Monday, 8th march 2021 | General News
Marco Arezio - Consulente materie plastiche - Online Products and Greenwashing: How to Defend Against a Rising Phenomenon

Online commerce is advancing overwhelmingly in consumer habits, thanks to some peculiarities that help the phenomenon.

Speed of delivery, ease of purchase, very large catalogs, low prices and convenience compared to buying in a physical store, especially in times like these where there are restrictions on mobility.

An online sales race is also made by producers of articles who until recently did not use this channel and, therefore, the supply basin is became really huge.

Among thousands of offers for similar items, marketers have refined customer persuasion techniques by knowing what consumers expect to find in a product.

The European Commission and national consumer protection authorities have investigated the offers of some products in the online market and have noticed a massive display of misleading, exaggerated messages and sometimes false about greenwashing.

Since the consumers who use the online shopping service are also customers who generally require more sustainable products, information on the products for sale by manufacturers or the advertising on the article, are often imbued with statements that recall the sustainability and recyclability of the same.

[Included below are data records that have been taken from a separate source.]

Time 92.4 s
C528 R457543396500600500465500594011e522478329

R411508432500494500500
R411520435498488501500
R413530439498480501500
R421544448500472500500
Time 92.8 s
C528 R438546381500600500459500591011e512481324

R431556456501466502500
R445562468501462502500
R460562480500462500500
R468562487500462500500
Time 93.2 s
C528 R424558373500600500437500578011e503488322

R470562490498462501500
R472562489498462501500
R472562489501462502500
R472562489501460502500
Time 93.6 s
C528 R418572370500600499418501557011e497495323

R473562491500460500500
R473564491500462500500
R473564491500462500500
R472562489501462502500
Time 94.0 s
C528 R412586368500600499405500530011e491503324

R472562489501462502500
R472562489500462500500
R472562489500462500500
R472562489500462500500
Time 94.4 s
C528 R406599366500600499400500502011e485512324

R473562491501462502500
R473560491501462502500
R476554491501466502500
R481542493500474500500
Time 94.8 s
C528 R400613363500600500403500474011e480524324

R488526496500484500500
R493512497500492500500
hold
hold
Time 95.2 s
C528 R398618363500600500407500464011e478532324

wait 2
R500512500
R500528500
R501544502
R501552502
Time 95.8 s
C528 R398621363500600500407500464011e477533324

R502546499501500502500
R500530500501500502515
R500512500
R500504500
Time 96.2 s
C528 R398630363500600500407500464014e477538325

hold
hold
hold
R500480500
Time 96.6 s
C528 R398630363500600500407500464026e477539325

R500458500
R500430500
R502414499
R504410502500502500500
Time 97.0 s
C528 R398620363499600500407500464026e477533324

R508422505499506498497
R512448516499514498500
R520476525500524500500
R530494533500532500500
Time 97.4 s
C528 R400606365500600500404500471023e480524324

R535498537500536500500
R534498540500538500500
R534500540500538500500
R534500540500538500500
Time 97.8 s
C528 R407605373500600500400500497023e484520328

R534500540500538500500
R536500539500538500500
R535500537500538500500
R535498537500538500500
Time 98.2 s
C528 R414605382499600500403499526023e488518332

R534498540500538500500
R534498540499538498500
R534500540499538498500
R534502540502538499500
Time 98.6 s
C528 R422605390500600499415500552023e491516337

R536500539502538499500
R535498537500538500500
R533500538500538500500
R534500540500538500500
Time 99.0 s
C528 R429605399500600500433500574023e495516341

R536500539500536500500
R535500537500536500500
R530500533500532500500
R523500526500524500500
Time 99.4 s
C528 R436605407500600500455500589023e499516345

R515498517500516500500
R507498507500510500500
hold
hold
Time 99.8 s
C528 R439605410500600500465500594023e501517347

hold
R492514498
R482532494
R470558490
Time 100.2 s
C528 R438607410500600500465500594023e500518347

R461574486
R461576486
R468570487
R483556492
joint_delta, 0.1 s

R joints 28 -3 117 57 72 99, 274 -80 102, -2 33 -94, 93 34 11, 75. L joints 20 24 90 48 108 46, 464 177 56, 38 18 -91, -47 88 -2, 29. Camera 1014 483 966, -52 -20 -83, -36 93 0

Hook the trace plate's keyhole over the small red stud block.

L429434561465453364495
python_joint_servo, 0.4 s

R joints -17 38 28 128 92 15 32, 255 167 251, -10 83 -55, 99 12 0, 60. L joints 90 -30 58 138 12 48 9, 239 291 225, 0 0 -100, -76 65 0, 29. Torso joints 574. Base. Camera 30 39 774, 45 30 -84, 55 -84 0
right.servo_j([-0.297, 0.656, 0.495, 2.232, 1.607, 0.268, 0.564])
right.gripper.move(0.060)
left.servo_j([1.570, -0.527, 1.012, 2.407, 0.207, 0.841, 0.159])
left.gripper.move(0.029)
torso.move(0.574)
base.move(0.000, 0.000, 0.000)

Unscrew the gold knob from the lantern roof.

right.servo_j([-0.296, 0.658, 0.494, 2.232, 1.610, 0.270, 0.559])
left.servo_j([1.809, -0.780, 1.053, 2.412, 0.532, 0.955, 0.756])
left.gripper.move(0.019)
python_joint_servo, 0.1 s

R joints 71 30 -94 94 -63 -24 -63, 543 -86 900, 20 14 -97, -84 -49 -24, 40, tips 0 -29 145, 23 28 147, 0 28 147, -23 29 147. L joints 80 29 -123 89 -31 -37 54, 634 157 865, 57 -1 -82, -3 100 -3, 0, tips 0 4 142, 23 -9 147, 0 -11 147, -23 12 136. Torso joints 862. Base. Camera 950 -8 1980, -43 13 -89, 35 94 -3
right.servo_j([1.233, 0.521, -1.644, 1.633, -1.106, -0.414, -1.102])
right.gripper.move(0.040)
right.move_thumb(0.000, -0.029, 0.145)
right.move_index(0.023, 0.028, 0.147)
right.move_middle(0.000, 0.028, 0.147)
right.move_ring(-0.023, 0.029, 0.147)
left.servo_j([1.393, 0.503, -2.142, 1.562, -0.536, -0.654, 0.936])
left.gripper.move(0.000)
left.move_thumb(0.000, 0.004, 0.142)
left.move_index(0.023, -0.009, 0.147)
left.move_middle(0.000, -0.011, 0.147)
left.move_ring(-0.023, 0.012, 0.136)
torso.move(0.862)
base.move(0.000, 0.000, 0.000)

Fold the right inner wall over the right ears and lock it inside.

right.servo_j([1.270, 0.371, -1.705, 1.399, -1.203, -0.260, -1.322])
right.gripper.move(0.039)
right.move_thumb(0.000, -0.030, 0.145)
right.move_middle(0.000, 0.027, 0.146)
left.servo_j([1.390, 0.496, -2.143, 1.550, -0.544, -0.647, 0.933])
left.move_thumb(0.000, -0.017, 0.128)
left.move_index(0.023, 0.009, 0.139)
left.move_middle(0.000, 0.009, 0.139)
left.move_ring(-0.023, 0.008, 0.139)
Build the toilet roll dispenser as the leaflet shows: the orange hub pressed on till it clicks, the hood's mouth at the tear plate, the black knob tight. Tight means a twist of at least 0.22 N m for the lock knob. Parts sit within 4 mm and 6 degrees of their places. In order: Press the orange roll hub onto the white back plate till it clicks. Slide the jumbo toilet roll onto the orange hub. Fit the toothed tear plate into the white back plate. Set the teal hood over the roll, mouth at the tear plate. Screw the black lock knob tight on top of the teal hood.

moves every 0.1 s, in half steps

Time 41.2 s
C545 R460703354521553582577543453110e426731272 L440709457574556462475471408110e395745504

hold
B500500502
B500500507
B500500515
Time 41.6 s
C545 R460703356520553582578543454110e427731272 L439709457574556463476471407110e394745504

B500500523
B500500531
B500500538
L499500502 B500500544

Terms such as recycled, green, green economy, ecological, organic, zero impact, and many others are often found on packaging but, in reality, do not always reflect the production chain of the article, giving the customer incorrect information and without supporting the claims with evidence.

A study by the European Community evaluated 344 "apparently dubious" sustainability statements made online by companies, most of them in the clothing and textile sectors , cosmetics, personal care and household appliances.

In 42% of cases, the national control authorities found that the statements printed on the packaging were false, misleading or potentially misleading for consumers, therefore to be considered as an unfair practice under European Union law.

This information that the consumer finds on the packaging is not sufficient to allow a correct choice of the product and, in 37% of cases, deliberately vague terms are used without data clear and certified support.

European Commissioner for Justice Didier Reynders, said that while some companies strive to produce truly eco-friendly products, others take a shorter route and at no cost, through the use of vague, false or exaggerated claims.

To talk about a sector in which the phenomenon is there for all to see, we can mention the sector of production and refining of fossil fuels, whose companies are spending huge economic resources to create a greener reputation.

But it is also interesting to note, for example, the information that consumers can find on a bottle of detergent, in which we often read the phrase: Recyclable Product.

There is no doubt that it is a correct statement, an HDPE bottle made with virgin polymer is recyclable, but it is misleading, if also combined with acronyms or drawings that make you imagine the nature and care of the ecosystem, inducing the consumer to buy a bottle that does not follow the principles of the circular economy.

In fact, in order to respect the rules of the circularity of raw materials, the bottle must be made of recycled plastic and, on the label, there must be a sentence similar to : bottle made with recycled material that can be recycled again.

The European Commission has sent member states a warning of attention to these unfair practices with the exhortation to monitor and punish those who transgress the rules.

It is always important for the consumer to inquire before making a purchase, trying to get a clear picture of what is recycled, recyclable or falsely recycled, comparing more products and information that manufacturers distribute to the market.

Automatic translation. We apologize for any inaccuracies. Original article in Italian.